Толпа ответно гремела глотками людей и труб.
А Василь качался на голове Дерябина и шептал:
— Что русск, что вотск — Одно! Октяб! Октяб!
Часом позже сосед по вагону спросил Василя:
— А ты, паря, куда? Домой? Али с нами, на Колчаку?
Удмурт, вскидывая голову и винтовку, твердо ответил:
— Домой нет! Октяб! Надо слез отливать. С вами, товарища! — И потом, оборачиваясь к мертвым корпусам, уже тихо прибавил: — Пока!

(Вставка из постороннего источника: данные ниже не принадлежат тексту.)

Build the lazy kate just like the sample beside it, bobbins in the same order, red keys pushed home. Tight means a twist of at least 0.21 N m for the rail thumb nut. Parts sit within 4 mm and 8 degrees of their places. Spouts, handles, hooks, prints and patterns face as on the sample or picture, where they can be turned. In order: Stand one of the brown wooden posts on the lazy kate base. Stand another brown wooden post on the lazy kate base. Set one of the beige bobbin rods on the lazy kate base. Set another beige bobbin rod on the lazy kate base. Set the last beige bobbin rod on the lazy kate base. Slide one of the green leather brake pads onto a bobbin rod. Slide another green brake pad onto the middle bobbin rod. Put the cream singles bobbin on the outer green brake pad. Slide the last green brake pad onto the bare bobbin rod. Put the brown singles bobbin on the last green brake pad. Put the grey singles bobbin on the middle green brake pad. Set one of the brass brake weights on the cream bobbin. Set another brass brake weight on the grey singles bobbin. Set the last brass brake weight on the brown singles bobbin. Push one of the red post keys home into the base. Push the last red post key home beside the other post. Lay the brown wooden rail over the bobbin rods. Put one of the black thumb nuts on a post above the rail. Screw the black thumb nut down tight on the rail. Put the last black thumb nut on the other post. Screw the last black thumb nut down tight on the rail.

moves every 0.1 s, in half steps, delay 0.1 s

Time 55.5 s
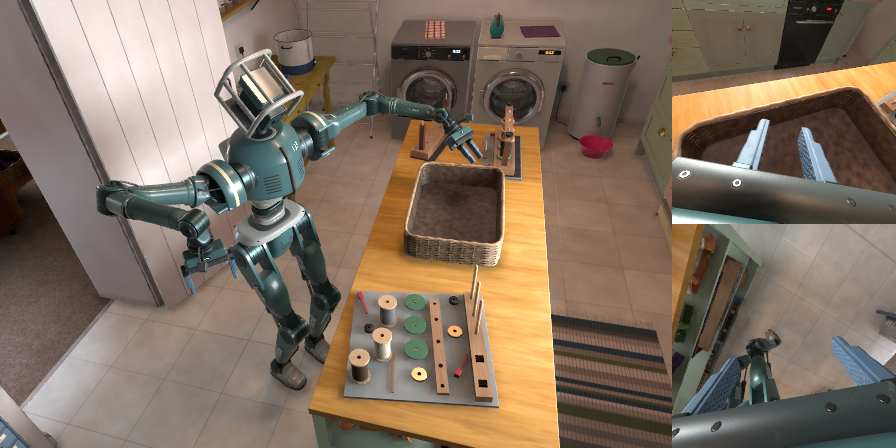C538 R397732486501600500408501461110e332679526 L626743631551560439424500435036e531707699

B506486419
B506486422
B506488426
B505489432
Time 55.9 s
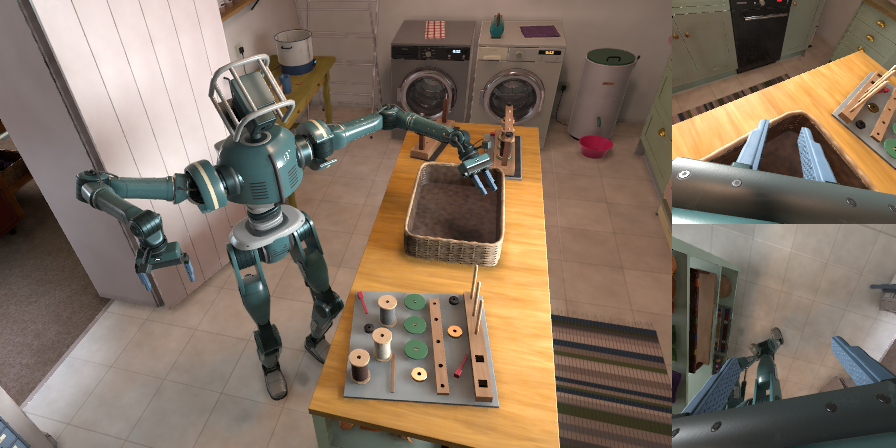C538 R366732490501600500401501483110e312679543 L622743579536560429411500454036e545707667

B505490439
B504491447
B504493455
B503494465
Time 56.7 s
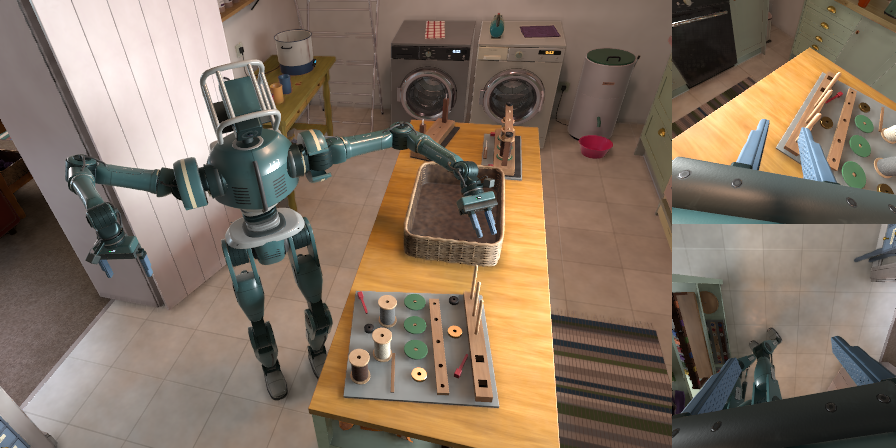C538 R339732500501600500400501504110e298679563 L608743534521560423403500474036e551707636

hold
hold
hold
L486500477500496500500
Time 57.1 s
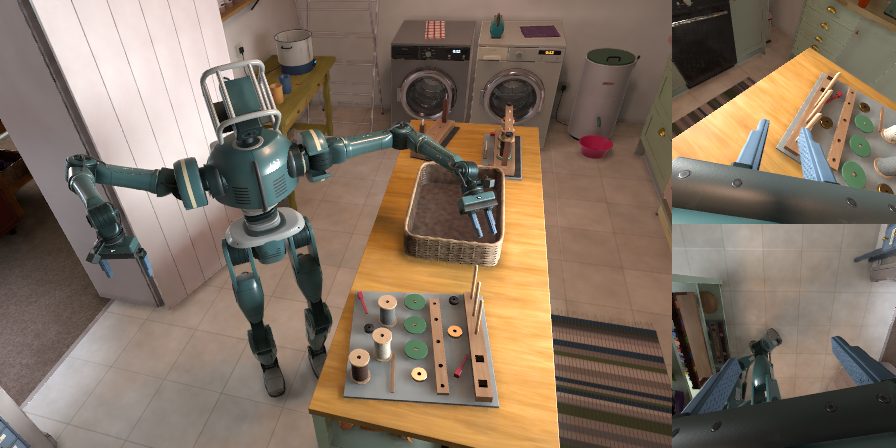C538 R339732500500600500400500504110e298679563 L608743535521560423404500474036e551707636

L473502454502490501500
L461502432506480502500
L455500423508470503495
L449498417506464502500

В спокойных руках Василя так же, как одиннадцать лет назад, жарко бухнув, тяжело отдала новенькая, сверкающая лаком и воронением винтовка.
В двухстах метрах впереди, у самых мишеней, за бетонным щитом прикрытия, трижды полоснулся алый флажок заметчика.
— Десятай… Рассеивает мала. Кучна кладет. Годна! — неспеша произнес Василь и привычным движением опустил ружье на вагонетку приемщика.
Рельсы скрипнули, и новый штабелек девственно сверкающих винтовок подвинулся к стойкам дальномера.
— Опять с руки хлещешь, глазастый?! — зажимая свою винтовку в станок, чуть завистливо спросил солидно бородатый сосед-пристрельщик. — Какую сегодня?